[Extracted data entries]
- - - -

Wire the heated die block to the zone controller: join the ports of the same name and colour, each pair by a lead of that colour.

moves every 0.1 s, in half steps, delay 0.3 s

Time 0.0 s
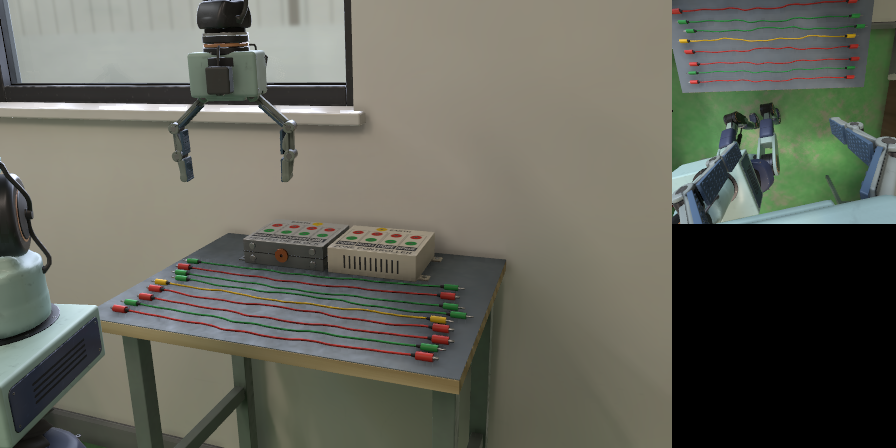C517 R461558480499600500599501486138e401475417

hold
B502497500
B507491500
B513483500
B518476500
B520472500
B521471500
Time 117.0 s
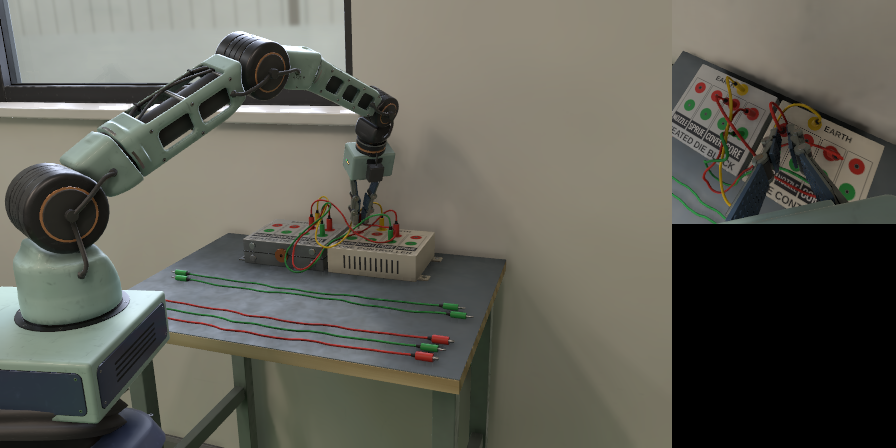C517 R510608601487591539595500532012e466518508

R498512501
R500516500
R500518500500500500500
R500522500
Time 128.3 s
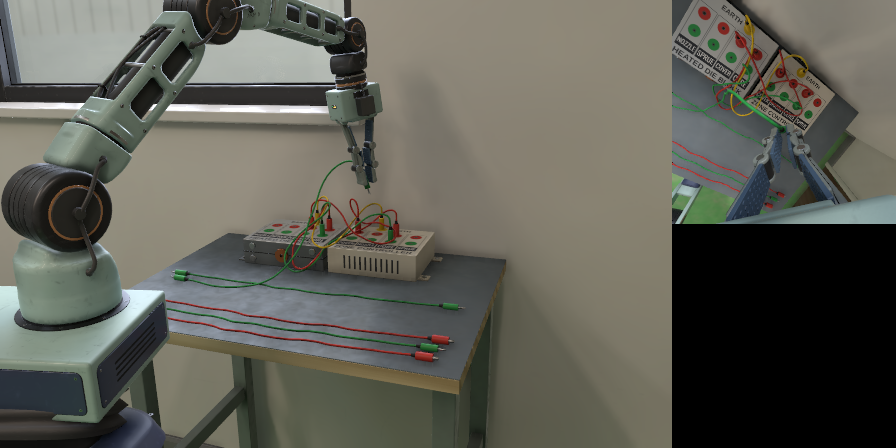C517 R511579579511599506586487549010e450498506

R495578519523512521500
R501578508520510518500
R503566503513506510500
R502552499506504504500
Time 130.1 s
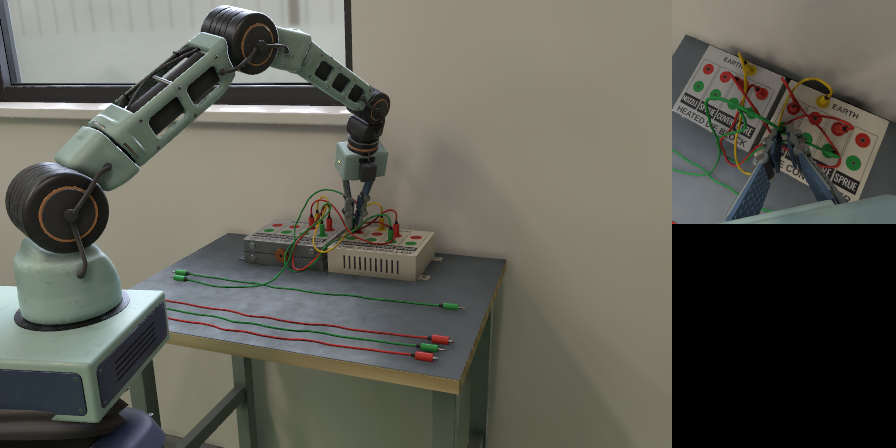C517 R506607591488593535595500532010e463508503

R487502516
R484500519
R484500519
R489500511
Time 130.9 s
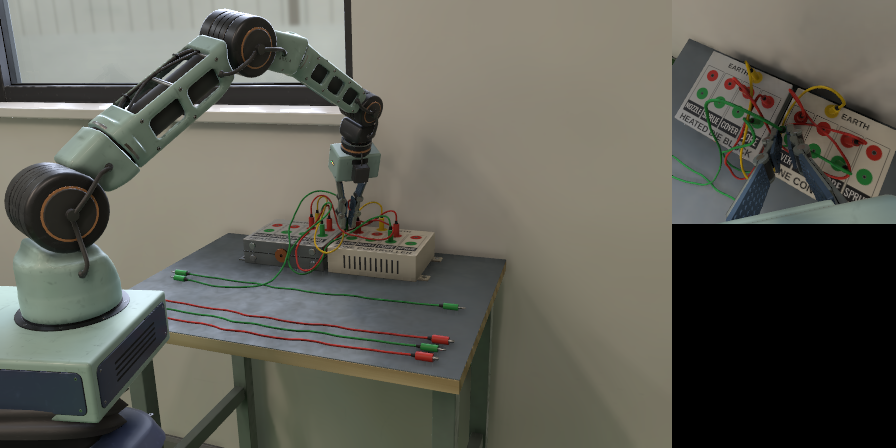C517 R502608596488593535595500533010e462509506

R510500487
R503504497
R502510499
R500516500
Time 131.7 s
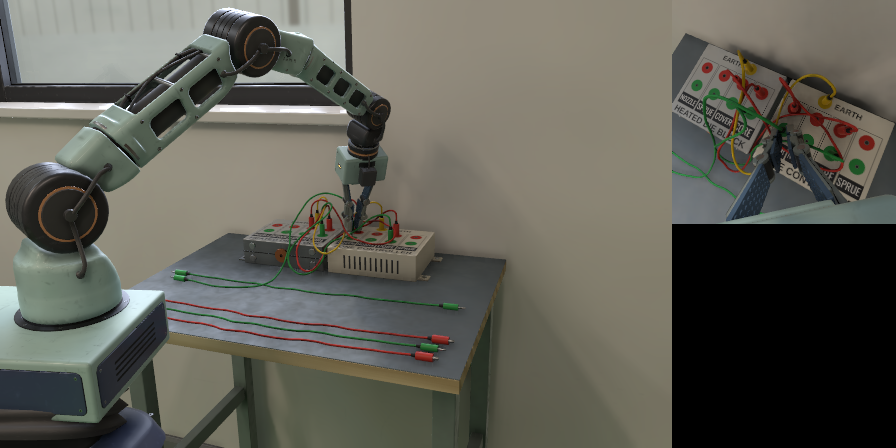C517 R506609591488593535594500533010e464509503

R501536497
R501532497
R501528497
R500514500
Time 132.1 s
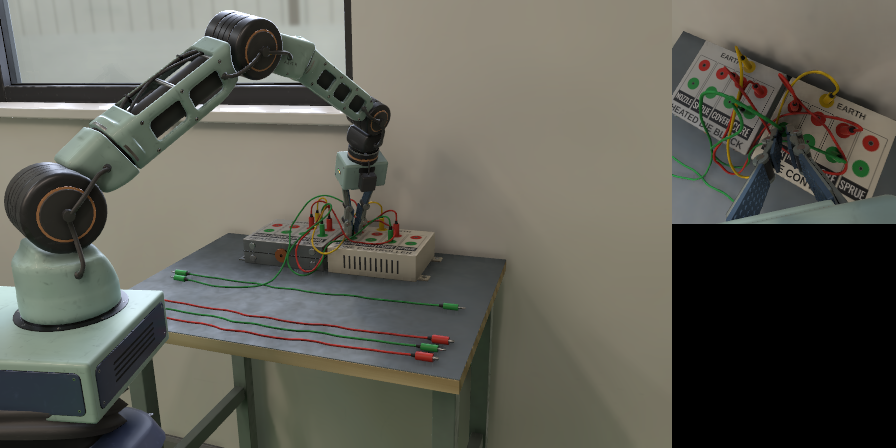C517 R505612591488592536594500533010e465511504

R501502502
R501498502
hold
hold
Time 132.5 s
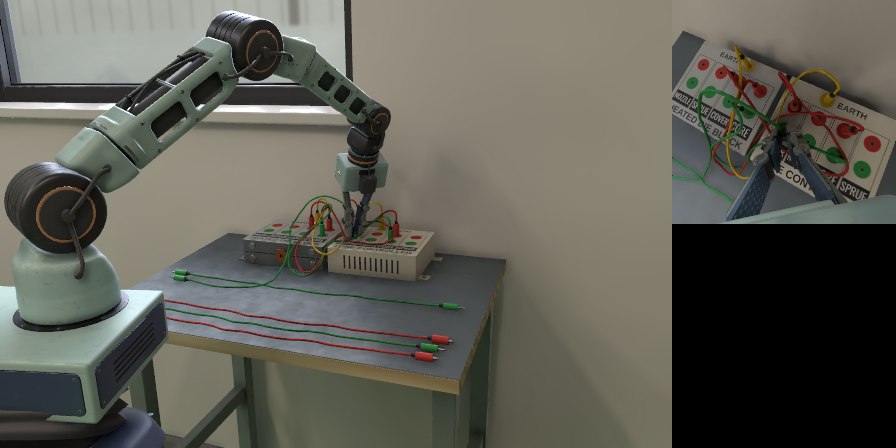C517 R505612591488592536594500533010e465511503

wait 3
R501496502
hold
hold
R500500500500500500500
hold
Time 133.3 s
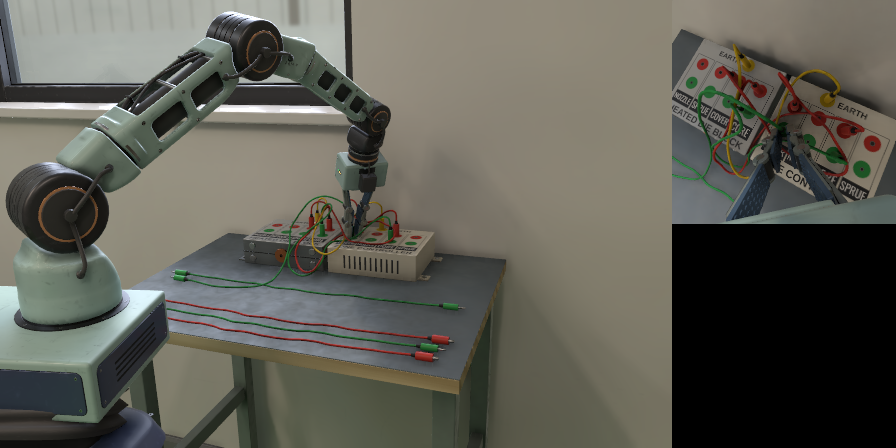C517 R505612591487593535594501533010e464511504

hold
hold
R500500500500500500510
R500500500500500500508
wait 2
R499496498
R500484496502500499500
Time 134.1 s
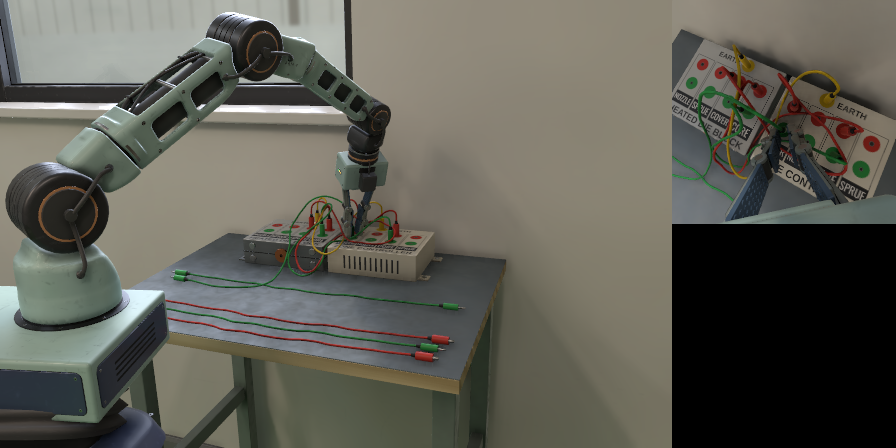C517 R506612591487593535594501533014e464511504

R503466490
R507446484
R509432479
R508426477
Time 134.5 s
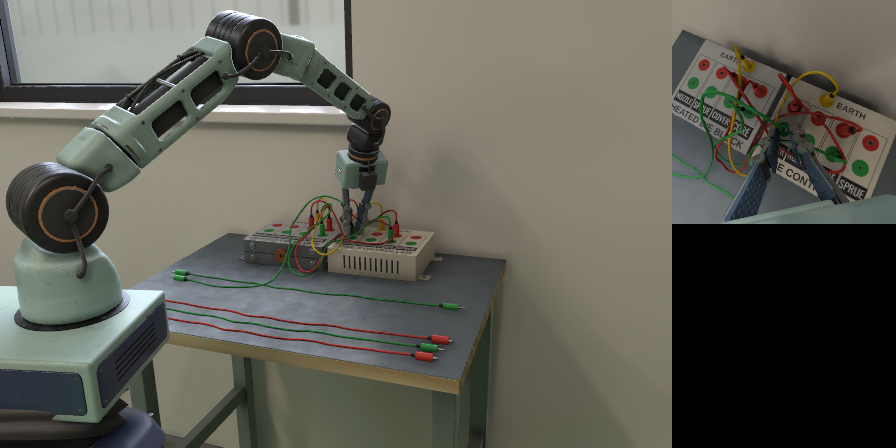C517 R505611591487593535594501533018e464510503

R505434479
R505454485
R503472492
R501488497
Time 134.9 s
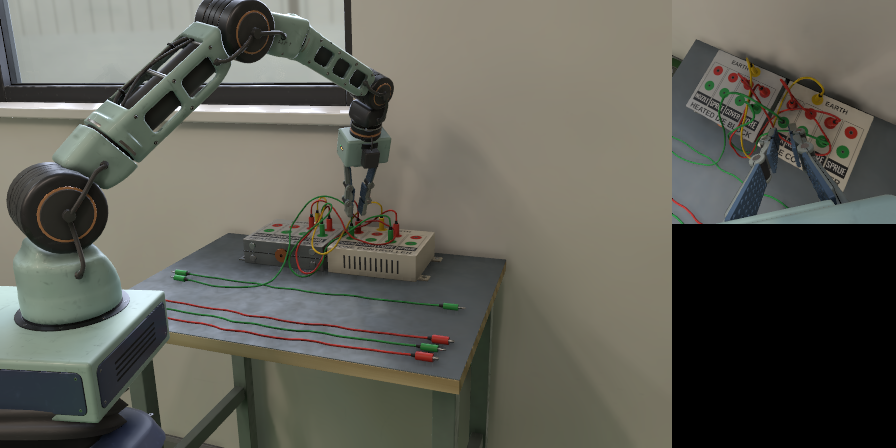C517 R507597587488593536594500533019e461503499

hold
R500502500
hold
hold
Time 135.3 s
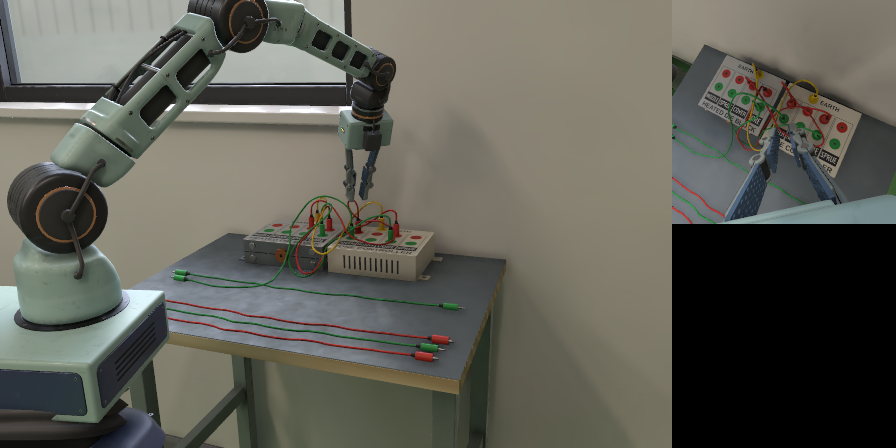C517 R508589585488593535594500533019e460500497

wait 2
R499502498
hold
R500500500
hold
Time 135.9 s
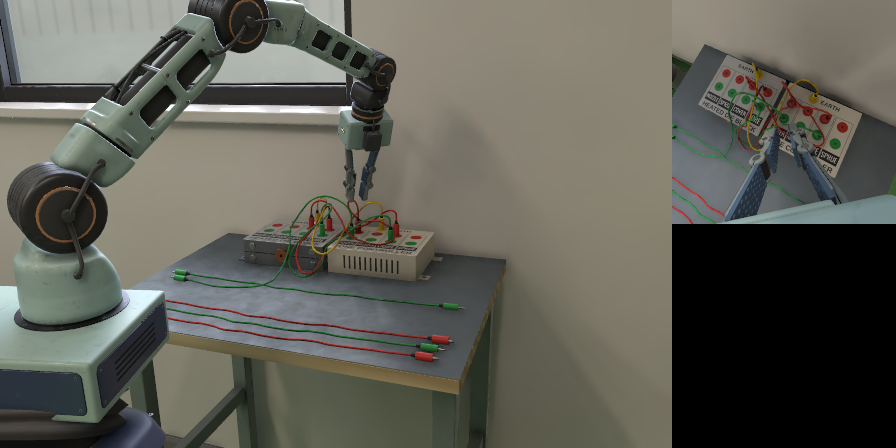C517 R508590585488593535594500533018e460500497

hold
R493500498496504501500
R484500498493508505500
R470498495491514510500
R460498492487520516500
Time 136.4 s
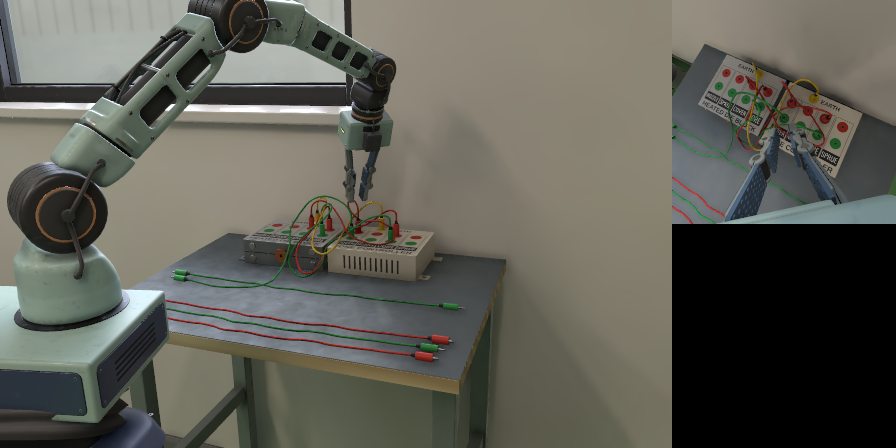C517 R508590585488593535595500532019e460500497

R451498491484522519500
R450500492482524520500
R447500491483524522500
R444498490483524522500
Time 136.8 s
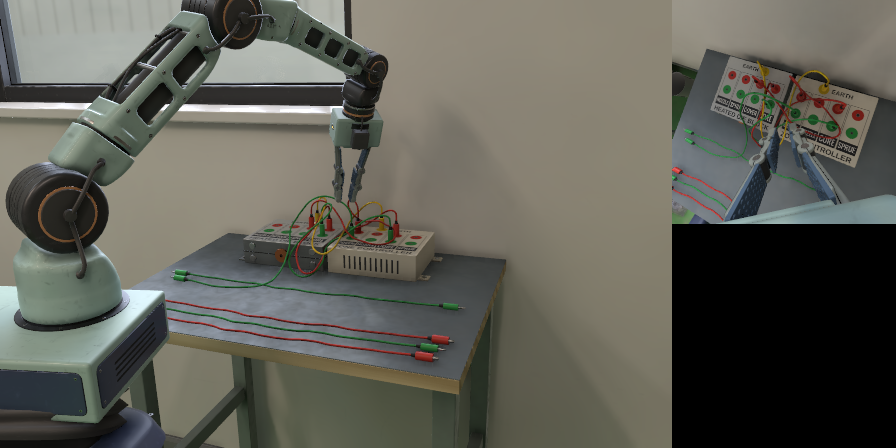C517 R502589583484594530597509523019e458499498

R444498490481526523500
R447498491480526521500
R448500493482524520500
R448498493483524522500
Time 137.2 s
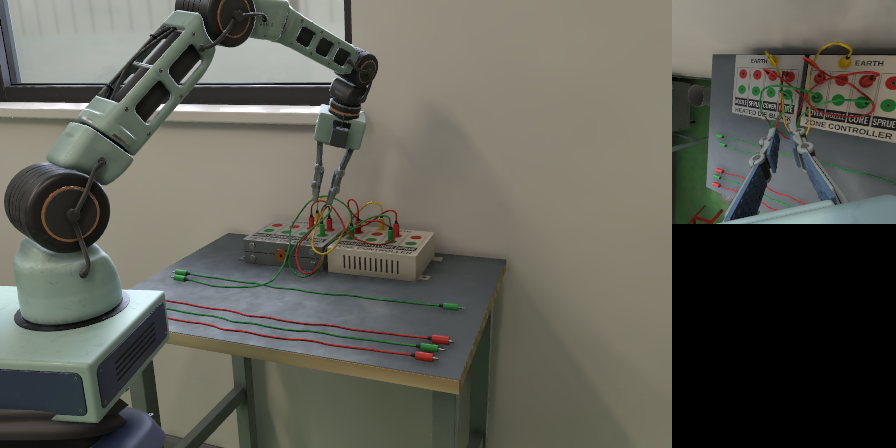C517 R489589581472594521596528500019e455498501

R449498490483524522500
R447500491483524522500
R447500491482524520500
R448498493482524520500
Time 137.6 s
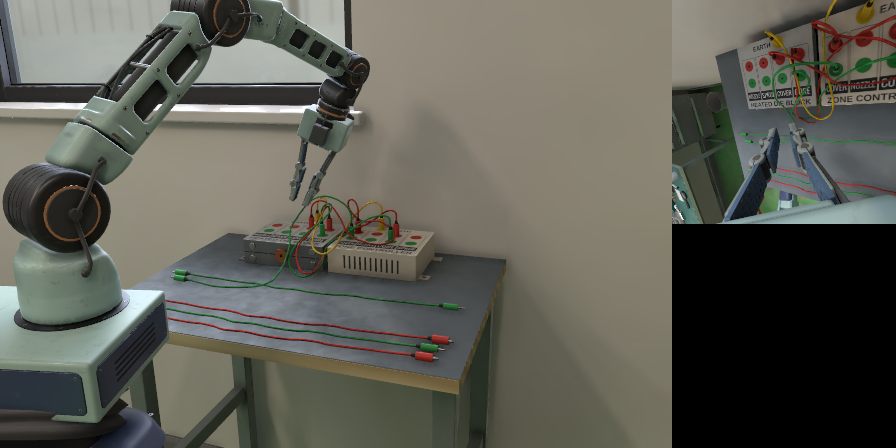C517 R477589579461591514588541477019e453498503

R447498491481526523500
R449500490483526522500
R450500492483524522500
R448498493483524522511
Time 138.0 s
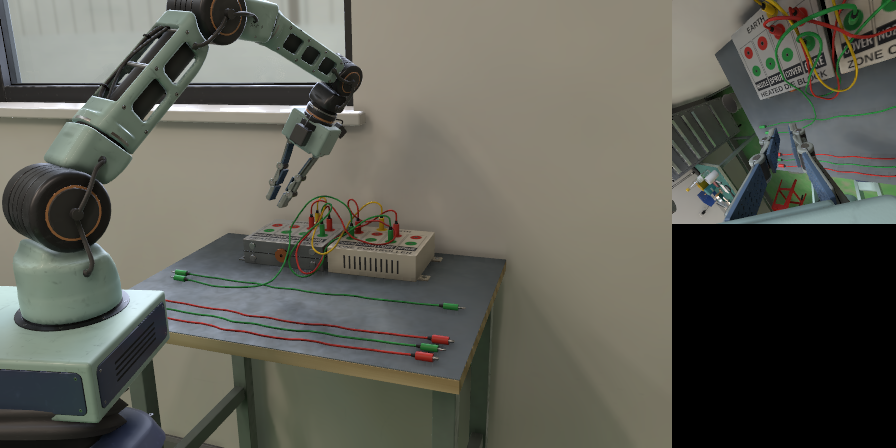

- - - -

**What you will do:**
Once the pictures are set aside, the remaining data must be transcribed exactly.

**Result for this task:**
Wire the heated die block to the zone controller: join the ports of the same name and colour, each pair by a lead of that colour.

moves every 0.1 s, in half steps, delay 0.3 s

Time 0.0 s
C517 R461558480499600500599501486138e401475417

hold
B502497500
B507491500
B513483500
B518476500
B520472500
B521471500
Time 117.0 s
C517 R510608601487591539595500532012e466518508

R498512501
R500516500
R500518500500500500500
R500522500
Time 128.3 s
C517 R511579579511599506586487549010e450498506

R495578519523512521500
R501578508520510518500
R503566503513506510500
R502552499506504504500
Time 130.1 s
C517 R506607591488593535595500532010e463508503

R487502516
R484500519
R484500519
R489500511
Time 130.9 s
C517 R502608596488593535595500533010e462509506

R510500487
R503504497
R502510499
R500516500
Time 131.7 s
C517 R506609591488593535594500533010e464509503

R501536497
R501532497
R501528497
R500514500
Time 132.1 s
C517 R505612591488592536594500533010e465511504

R501502502
R501498502
hold
hold
Time 132.5 s
C517 R505612591488592536594500533010e465511503

wait 3
R501496502
hold
hold
R500500500500500500500
hold
Time 133.3 s
C517 R505612591487593535594501533010e464511504

hold
hold
R500500500500500500510
R500500500500500500508
wait 2
R499496498
R500484496502500499500
Time 134.1 s
C517 R506612591487593535594501533014e464511504

R503466490
R507446484
R509432479
R508426477
Time 134.5 s
C517 R505611591487593535594501533018e464510503

R505434479
R505454485
R503472492
R501488497
Time 134.9 s
C517 R507597587488593536594500533019e461503499

hold
R500502500
hold
hold
Time 135.3 s
C517 R508589585488593535594500533019e460500497

wait 2
R499502498
hold
R500500500
hold
Time 135.9 s
C517 R508590585488593535594500533018e460500497

hold
R493500498496504501500
R484500498493508505500
R470498495491514510500
R460498492487520516500
Time 136.4 s
C517 R508590585488593535595500532019e460500497

R451498491484522519500
R450500492482524520500
R447500491483524522500
R444498490483524522500
Time 136.8 s
C517 R502589583484594530597509523019e458499498

R444498490481526523500
R447498491480526521500
R448500493482524520500
R448498493483524522500
Time 137.2 s
C517 R489589581472594521596528500019e455498501

R449498490483524522500
R447500491483524522500
R447500491482524520500
R448498493482524520500
Time 137.6 s
C517 R477589579461591514588541477019e453498503

R447498491481526523500
R449500490483526522500
R450500492483524522500
R448498493483524522511
Time 138.0 s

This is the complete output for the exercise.